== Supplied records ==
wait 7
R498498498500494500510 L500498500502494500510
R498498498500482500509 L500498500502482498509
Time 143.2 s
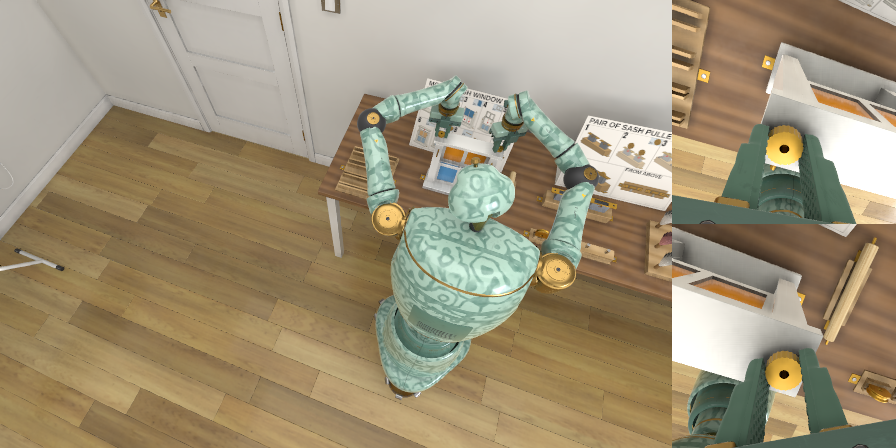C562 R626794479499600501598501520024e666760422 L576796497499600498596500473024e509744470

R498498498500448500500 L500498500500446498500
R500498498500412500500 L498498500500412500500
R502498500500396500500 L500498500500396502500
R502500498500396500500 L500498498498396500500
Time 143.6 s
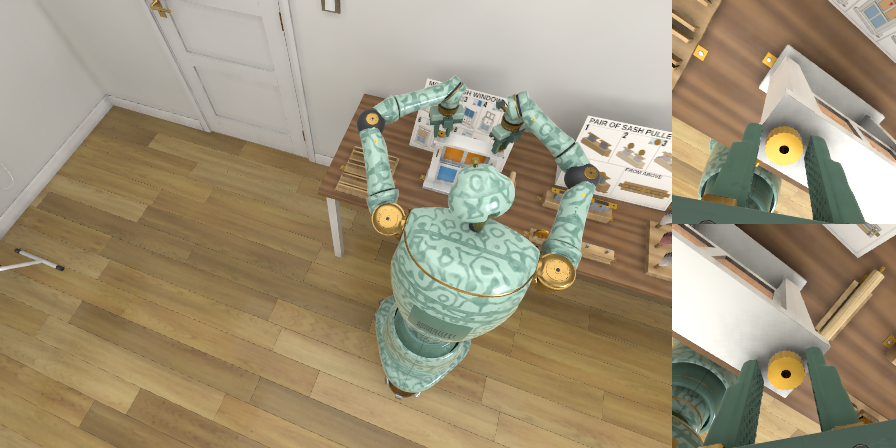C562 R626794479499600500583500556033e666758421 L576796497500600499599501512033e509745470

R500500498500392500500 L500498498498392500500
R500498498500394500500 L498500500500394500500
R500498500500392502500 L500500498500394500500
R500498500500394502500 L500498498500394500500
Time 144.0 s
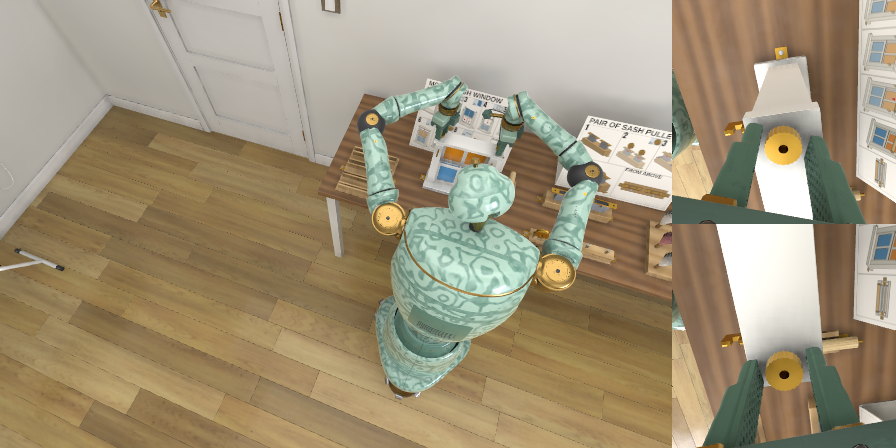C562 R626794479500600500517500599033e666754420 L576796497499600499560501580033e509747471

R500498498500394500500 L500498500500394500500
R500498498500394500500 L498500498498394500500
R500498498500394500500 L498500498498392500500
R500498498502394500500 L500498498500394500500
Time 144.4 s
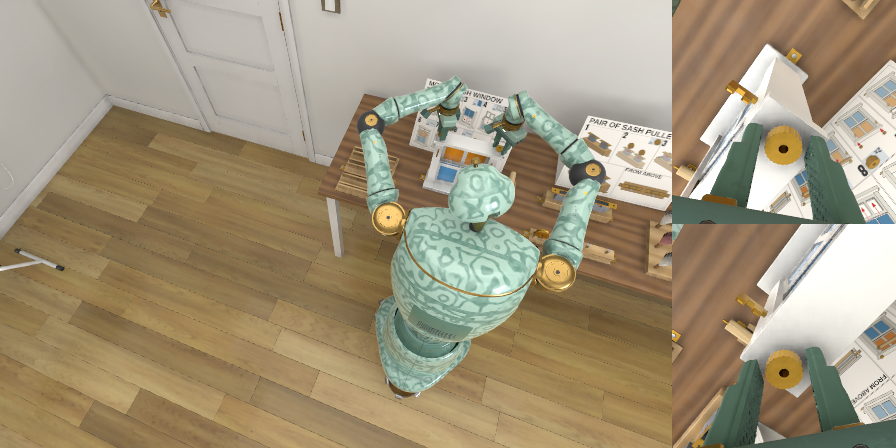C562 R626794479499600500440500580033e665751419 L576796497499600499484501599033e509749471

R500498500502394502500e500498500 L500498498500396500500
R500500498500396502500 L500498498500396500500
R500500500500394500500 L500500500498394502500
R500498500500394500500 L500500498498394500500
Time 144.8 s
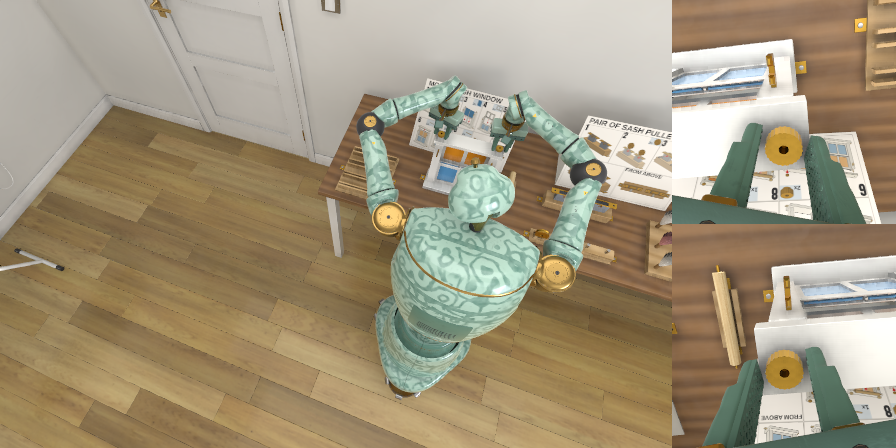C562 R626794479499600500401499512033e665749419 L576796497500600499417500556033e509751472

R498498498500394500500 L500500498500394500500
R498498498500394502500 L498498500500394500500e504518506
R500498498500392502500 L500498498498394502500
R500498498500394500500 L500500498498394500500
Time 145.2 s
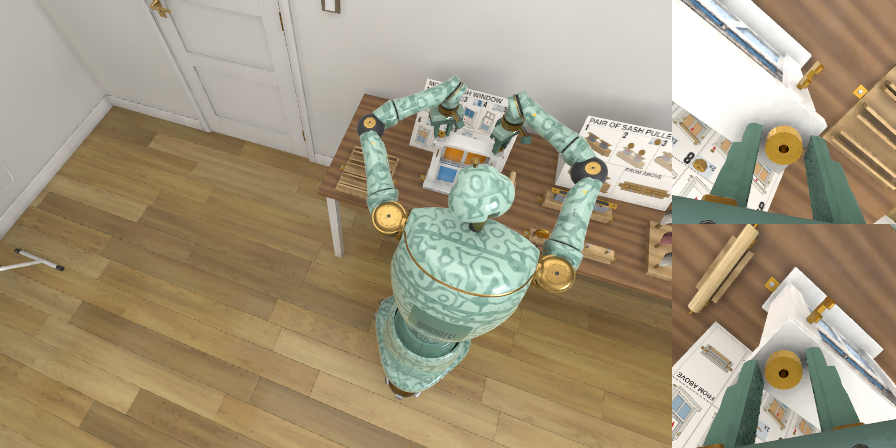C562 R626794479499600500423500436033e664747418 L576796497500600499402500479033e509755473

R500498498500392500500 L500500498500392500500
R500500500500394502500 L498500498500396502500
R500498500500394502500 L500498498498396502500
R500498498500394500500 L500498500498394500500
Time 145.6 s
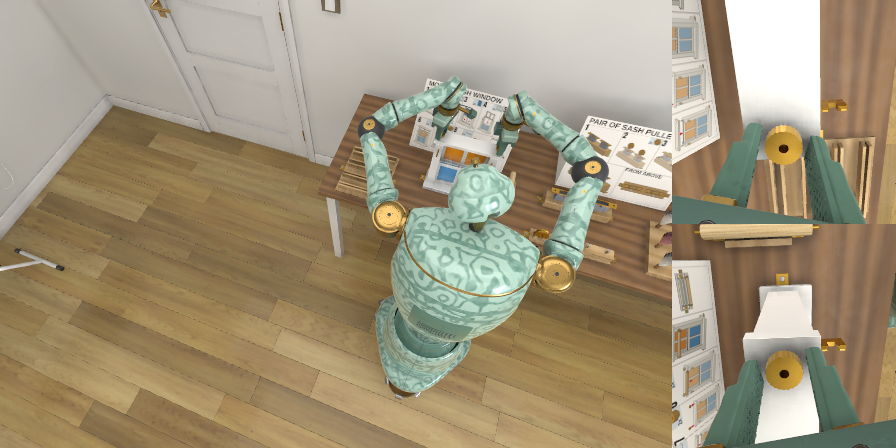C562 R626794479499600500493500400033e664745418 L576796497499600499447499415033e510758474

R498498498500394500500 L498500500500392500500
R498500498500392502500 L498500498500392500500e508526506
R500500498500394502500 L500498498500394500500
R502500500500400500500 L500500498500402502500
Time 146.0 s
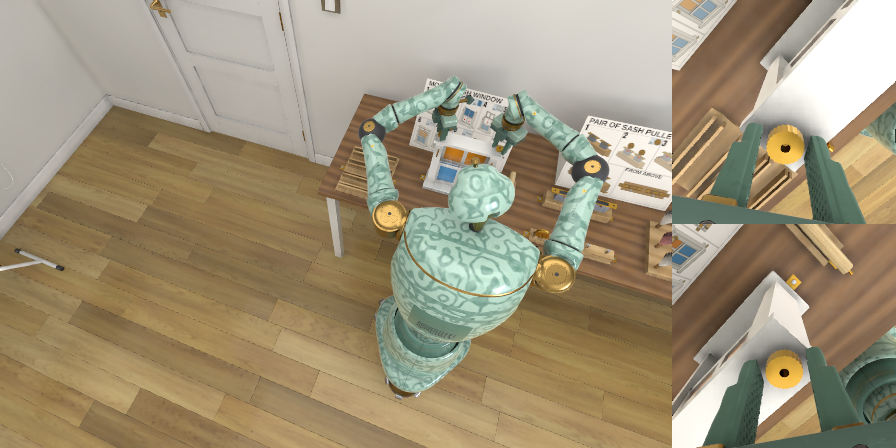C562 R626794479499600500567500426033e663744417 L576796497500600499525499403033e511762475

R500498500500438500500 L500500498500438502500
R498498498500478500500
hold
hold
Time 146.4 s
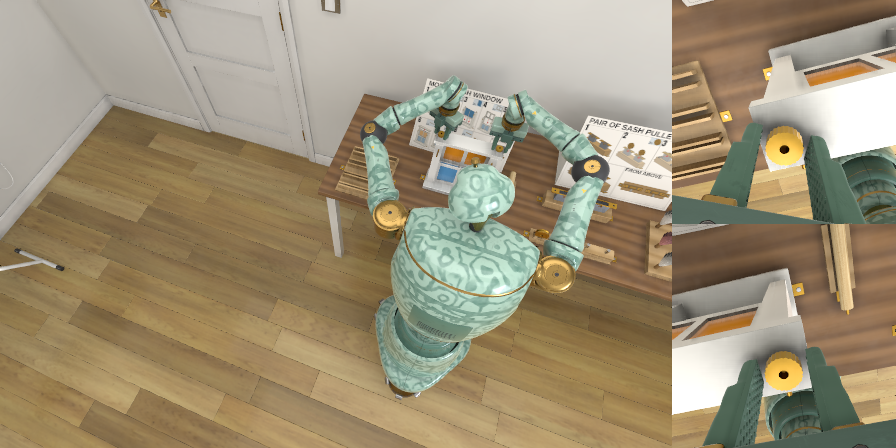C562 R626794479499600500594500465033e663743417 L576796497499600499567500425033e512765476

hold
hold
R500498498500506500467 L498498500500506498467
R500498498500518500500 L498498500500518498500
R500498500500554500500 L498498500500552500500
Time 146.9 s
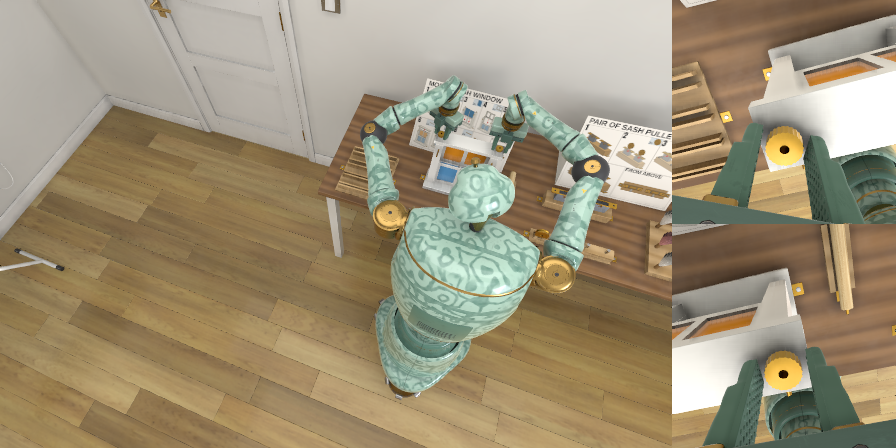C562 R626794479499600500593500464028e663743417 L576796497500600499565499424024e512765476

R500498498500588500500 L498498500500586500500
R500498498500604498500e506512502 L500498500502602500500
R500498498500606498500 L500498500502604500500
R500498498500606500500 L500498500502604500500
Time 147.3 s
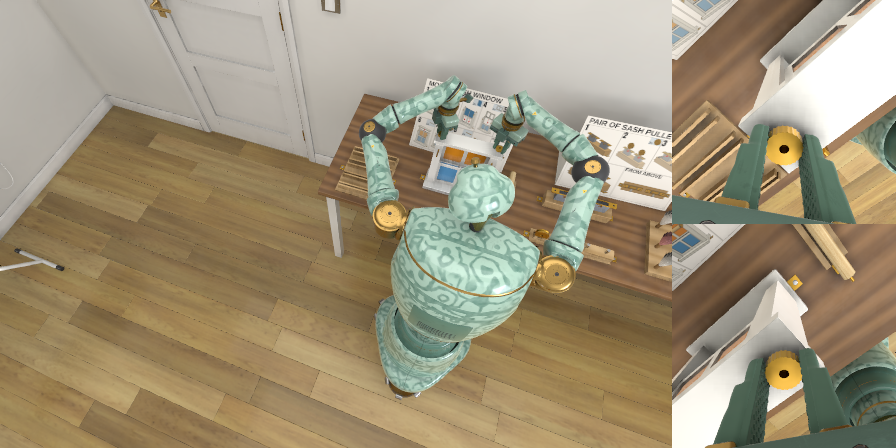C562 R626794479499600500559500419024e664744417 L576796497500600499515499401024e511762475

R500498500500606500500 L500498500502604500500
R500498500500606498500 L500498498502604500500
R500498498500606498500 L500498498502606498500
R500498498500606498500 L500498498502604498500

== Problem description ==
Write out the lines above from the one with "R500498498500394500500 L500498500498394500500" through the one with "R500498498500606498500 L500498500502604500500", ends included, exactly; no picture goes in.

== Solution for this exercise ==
R500498498500394500500 L500498500498394500500
Time 145.6 s
C562 R626794479499600500493500400033e664745418 L576796497499600499447499415033e510758474

R498498498500394500500 L498500500500392500500
R498500498500392502500 L498500498500392500500e508526506
R500500498500394502500 L500498498500394500500
R502500500500400500500 L500500498500402502500
Time 146.0 s
C562 R626794479499600500567500426033e663744417 L576796497500600499525499403033e511762475

R500498500500438500500 L500500498500438502500
R498498498500478500500
hold
hold
Time 146.4 s
C562 R626794479499600500594500465033e663743417 L576796497499600499567500425033e512765476

hold
hold
R500498498500506500467 L498498500500506498467
R500498498500518500500 L498498500500518498500
R500498500500554500500 L498498500500552500500
Time 146.9 s
C562 R626794479499600500593500464028e663743417 L576796497500600499565499424024e512765476

R500498498500588500500 L498498500500586500500
R500498498500604498500e506512502 L500498500502602500500
R500498498500606498500 L500498500502604500500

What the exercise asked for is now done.